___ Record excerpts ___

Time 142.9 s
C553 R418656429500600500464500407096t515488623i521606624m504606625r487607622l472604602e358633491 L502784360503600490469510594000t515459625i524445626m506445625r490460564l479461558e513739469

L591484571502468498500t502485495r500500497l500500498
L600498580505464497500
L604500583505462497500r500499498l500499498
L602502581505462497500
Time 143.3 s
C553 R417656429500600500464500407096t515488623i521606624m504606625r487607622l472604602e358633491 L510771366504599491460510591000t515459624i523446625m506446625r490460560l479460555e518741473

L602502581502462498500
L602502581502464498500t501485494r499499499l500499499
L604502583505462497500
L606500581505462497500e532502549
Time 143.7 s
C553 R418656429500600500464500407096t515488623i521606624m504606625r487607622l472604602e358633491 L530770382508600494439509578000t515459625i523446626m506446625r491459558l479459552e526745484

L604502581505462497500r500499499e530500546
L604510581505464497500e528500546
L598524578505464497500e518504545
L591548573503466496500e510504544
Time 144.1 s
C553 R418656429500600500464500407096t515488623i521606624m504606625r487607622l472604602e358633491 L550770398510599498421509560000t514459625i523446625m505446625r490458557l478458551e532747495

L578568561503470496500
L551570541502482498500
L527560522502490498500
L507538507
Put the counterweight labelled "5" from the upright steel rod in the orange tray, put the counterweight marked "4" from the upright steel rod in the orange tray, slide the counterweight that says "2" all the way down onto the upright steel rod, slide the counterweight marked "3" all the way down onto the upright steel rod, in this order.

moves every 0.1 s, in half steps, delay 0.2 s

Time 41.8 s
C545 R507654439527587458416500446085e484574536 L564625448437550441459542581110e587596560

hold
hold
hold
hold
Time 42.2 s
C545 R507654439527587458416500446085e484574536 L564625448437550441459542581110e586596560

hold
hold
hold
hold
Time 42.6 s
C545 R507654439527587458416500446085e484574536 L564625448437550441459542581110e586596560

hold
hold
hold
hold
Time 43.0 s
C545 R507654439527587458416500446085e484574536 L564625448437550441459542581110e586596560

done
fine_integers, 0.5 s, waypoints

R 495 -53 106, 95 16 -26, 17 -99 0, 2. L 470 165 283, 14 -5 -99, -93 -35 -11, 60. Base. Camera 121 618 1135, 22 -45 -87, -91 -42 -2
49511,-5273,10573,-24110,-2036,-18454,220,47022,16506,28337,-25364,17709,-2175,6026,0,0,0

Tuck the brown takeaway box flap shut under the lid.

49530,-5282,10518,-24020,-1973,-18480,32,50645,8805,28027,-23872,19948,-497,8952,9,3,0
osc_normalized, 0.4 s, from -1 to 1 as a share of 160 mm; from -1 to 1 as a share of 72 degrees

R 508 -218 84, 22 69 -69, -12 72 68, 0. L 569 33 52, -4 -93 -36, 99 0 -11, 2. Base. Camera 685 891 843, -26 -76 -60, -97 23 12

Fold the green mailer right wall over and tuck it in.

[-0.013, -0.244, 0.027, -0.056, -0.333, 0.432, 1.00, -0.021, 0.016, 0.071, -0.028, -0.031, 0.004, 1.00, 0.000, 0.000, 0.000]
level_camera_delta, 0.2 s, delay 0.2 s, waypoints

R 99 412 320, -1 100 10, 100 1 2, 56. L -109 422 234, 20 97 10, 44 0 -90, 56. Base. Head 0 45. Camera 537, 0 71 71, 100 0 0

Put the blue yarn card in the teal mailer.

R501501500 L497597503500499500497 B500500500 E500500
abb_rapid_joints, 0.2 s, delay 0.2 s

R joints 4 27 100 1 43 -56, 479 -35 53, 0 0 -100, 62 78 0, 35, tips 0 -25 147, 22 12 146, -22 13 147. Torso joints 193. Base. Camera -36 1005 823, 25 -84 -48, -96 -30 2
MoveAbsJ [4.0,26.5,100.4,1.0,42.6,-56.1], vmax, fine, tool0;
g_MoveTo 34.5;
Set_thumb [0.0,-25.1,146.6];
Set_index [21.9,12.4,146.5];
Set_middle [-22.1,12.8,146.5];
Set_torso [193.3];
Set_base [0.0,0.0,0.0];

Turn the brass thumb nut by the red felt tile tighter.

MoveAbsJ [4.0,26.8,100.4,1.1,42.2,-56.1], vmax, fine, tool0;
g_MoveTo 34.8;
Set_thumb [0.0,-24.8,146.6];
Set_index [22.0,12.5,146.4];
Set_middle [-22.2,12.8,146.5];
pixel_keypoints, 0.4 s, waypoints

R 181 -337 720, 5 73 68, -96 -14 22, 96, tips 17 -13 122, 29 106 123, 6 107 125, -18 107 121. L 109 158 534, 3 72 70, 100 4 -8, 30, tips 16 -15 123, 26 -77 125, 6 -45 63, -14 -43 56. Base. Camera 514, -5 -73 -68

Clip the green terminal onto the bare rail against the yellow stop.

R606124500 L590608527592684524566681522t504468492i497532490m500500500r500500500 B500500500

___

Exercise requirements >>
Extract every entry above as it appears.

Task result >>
Time 142.9 s
C553 R418656429500600500464500407096t515488623i521606624m504606625r487607622l472604602e358633491 L502784360503600490469510594000t515459625i524445626m506445625r490460564l479461558e513739469

L591484571502468498500t502485495r500500497l500500498
L600498580505464497500
L604500583505462497500r500499498l500499498
L602502581505462497500
Time 143.3 s
C553 R417656429500600500464500407096t515488623i521606624m504606625r487607622l472604602e358633491 L510771366504599491460510591000t515459624i523446625m506446625r490460560l479460555e518741473

L602502581502462498500
L602502581502464498500t501485494r499499499l500499499
L604502583505462497500
L606500581505462497500e532502549
Time 143.7 s
C553 R418656429500600500464500407096t515488623i521606624m504606625r487607622l472604602e358633491 L530770382508600494439509578000t515459625i523446626m506446625r491459558l479459552e526745484

L604502581505462497500r500499499e530500546
L604510581505464497500e528500546
L598524578505464497500e518504545
L591548573503466496500e510504544
Time 144.1 s
C553 R418656429500600500464500407096t515488623i521606624m504606625r487607622l472604602e358633491 L550770398510599498421509560000t514459625i523446625m505446625r490458557l478458551e532747495

L578568561503470496500
L551570541502482498500
L527560522502490498500
L507538507
Put the counterweight labelled "5" from the upright steel rod in the orange tray, put the counterweight marked "4" from the upright steel rod in the orange tray, slide the counterweight that says "2" all the way down onto the upright steel rod, slide the counterweight marked "3" all the way down onto the upright steel rod, in this order.

moves every 0.1 s, in half steps, delay 0.2 s

Time 41.8 s
C545 R507654439527587458416500446085e484574536 L564625448437550441459542581110e587596560

hold
hold
hold
hold
Time 42.2 s
C545 R507654439527587458416500446085e484574536 L564625448437550441459542581110e586596560

hold
hold
hold
hold
Time 42.6 s
C545 R507654439527587458416500446085e484574536 L564625448437550441459542581110e586596560

hold
hold
hold
hold
Time 43.0 s
C545 R507654439527587458416500446085e484574536 L564625448437550441459542581110e586596560

done
fine_integers, 0.5 s, waypoints

R 495 -53 106, 95 16 -26, 17 -99 0, 2. L 470 165 283, 14 -5 -99, -93 -35 -11, 60. Base. Camera 121 618 1135, 22 -45 -87, -91 -42 -2
49511,-5273,10573,-24110,-2036,-18454,220,47022,16506,28337,-25364,17709,-2175,6026,0,0,0

Tuck the brown takeaway box flap shut under the lid.

49530,-5282,10518,-24020,-1973,-18480,32,50645,8805,28027,-23872,19948,-497,8952,9,3,0
osc_normalized, 0.4 s, from -1 to 1 as a share of 160 mm; from -1 to 1 as a share of 72 degrees

R 508 -218 84, 22 69 -69, -12 72 68, 0. L 569 33 52, -4 -93 -36, 99 0 -11, 2. Base. Camera 685 891 843, -26 -76 -60, -97 23 12

Fold the green mailer right wall over and tuck it in.

[-0.013, -0.244, 0.027, -0.056, -0.333, 0.432, 1.00, -0.021, 0.016, 0.071, -0.028, -0.031, 0.004, 1.00, 0.000, 0.000, 0.000]
level_camera_delta, 0.2 s, delay 0.2 s, waypoints

R 99 412 320, -1 100 10, 100 1 2, 56. L -109 422 234, 20 97 10, 44 0 -90, 56. Base. Head 0 45. Camera 537, 0 71 71, 100 0 0

Put the blue yarn card in the teal mailer.

R501501500 L497597503500499500497 B500500500 E500500
abb_rapid_joints, 0.2 s, delay 0.2 s

R joints 4 27 100 1 43 -56, 479 -35 53, 0 0 -100, 62 78 0, 35, tips 0 -25 147, 22 12 146, -22 13 147. Torso joints 193. Base. Camera -36 1005 823, 25 -84 -48, -96 -30 2
MoveAbsJ [4.0,26.5,100.4,1.0,42.6,-56.1], vmax, fine, tool0;
g_MoveTo 34.5;
Set_thumb [0.0,-25.1,146.6];
Set_index [21.9,12.4,146.5];
Set_middle [-22.1,12.8,146.5];
Set_torso [193.3];
Set_base [0.0,0.0,0.0];

Turn the brass thumb nut by the red felt tile tighter.

MoveAbsJ [4.0,26.8,100.4,1.1,42.2,-56.1], vmax, fine, tool0;
g_MoveTo 34.8;
Set_thumb [0.0,-24.8,146.6];
Set_index [22.0,12.5,146.4];
Set_middle [-22.2,12.8,146.5];
pixel_keypoints, 0.4 s, waypoints

R 181 -337 720, 5 73 68, -96 -14 22, 96, tips 17 -13 122, 29 106 123, 6 107 125, -18 107 121. L 109 158 534, 3 72 70, 100 4 -8, 30, tips 16 -15 123, 26 -77 125, 6 -45 63, -14 -43 56. Base. Camera 514, -5 -73 -68

Clip the green terminal onto the bare rail against the yellow stop.

R606124500 L590608527592684524566681522t504468492i497532490m500500500r500500500 B500500500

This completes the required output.